Walter Vrooman, Map of New York City showing concrete socialism in red, and private enterprises in white, 1895 (1895)

Selected by Ian Spangler, Assistant Curator for Digital and Participatory Geography

This map uses a clever technique to argue that New York City was already a mostly socialist community by the end of the 19th century. It uses just two colors: red, the printing color, and the negative white space of the paper color. The red area shows the parts of the city that were putatively “socialist” already—things like roads, parks, bridges, and wharves that were owned and managed by the public. Only the leftover space was devoted to private enterprises. If the government could already handle so much of the infrastructure that made city life possible, this map seems to argue, its role could be expanded into a full socialist control of the economy.

“I love this map because it serves as a powerful reminder of where public goods are located in the world around us. Where do you see public, shared goods in your everyday life?”

John Kirtland Wright, Panorama from the Pinnacle (“Acorn Hill,” 1371'), Lyme, N.H. (1966)

Selected by Garrett Dash Nelson, President and Head Curator

This series of panoramic views draws us into the personal connections between geographers and the places they love.
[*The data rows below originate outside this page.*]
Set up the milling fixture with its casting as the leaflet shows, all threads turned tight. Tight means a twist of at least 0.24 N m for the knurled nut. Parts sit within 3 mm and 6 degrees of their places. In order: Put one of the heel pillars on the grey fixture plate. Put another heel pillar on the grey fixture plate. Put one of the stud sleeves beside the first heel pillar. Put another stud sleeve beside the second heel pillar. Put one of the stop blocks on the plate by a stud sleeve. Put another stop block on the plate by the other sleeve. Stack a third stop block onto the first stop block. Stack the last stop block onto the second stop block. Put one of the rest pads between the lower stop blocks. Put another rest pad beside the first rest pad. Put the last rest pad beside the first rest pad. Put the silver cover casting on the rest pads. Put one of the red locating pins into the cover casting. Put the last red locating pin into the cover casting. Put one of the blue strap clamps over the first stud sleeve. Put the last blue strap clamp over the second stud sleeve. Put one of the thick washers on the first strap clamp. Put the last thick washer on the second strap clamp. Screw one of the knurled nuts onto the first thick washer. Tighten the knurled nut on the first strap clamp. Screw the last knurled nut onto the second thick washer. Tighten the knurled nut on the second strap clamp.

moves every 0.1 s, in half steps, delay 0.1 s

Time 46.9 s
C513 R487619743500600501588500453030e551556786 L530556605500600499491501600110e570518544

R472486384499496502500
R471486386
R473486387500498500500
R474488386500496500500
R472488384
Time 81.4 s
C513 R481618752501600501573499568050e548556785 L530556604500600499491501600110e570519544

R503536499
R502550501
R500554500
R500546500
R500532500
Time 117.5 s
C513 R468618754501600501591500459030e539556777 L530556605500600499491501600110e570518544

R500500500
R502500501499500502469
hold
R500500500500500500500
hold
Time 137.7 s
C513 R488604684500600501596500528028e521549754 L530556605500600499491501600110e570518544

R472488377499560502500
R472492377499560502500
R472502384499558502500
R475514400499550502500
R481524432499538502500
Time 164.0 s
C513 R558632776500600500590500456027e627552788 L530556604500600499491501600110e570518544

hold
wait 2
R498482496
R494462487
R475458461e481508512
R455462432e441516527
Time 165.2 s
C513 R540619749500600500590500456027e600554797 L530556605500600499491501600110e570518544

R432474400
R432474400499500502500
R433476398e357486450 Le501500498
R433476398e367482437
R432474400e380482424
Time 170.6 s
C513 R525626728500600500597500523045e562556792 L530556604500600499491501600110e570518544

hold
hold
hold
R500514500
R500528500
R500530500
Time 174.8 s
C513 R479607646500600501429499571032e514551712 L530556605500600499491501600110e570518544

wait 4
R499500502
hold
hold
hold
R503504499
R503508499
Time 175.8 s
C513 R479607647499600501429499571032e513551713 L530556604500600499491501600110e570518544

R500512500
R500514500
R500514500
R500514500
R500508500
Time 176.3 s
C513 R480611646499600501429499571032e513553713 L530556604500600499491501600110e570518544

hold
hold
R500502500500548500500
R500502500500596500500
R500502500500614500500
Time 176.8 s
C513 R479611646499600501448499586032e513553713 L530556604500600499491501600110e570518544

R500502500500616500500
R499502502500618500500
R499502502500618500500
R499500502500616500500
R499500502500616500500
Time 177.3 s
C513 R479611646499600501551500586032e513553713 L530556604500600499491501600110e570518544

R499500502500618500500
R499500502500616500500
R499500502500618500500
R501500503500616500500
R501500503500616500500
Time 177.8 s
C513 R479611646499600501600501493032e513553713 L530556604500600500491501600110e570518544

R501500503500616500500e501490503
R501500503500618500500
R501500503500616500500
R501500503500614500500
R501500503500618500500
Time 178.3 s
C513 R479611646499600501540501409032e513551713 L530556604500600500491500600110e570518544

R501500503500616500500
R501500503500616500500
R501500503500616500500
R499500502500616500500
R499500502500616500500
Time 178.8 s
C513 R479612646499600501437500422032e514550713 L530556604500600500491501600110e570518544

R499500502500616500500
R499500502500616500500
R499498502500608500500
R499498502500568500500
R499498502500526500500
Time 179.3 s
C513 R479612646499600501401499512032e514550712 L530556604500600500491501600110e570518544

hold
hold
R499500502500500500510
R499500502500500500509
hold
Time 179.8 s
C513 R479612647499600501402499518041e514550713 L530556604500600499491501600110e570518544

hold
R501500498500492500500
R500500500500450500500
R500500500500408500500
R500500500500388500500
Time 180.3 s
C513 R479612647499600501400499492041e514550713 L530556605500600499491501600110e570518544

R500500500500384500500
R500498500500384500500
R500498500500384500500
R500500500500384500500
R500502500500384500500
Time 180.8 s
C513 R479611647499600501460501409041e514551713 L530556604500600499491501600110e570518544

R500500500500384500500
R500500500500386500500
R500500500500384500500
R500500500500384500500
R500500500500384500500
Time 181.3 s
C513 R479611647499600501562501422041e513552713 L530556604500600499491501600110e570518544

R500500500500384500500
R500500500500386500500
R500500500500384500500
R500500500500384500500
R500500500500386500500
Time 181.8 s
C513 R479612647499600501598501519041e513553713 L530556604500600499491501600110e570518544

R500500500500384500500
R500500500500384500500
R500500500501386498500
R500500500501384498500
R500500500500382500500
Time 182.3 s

John Kirtland Wright (1891–1969) was an important academic geographer and for many years served as the librarian of the American Geographical Society. He retired to New Hampshire and in 1966, he sketched this panoramic view of “The Pinnacle,” a small rocky rise also known as Acorn Hill. Though at first these sketches might seem like a straightforward reference guide to the regional landscape, the full set of sheets draw the reader into stories of natural and human history that together make up a fully “place-based” study that is a hallmark of geography’s interdisciplinary tendencies. 

“I can’t promise this is my absolute favorite map in the collections, but just one that might get overlooked and which tells an interesting story. It’s a document which bears not only the unmistakable imprint of Wright’s professional training as a geographer and cartographer, but also the personal or even spiritual connection the elderly Wright must have felt towards this place.”

National Geographic Society (U.S.), Earth at Night (2004)

Selected by Lauren Chen, Reference and Cataloging Librarian

This map was created by combining satellite imagery from cloud-free nights, taken by three satellites over a one-year period. In addition to the human infrastructure typically shown on these types of maps, this map also shows fires (yellow), natural gas burn-off (red), and night fishing (blue).

“I like this map because it has a lot of visual appeal and, unlike other maps depicting the world at night, this one clearly shows the lights of seafaring ships and vessels.”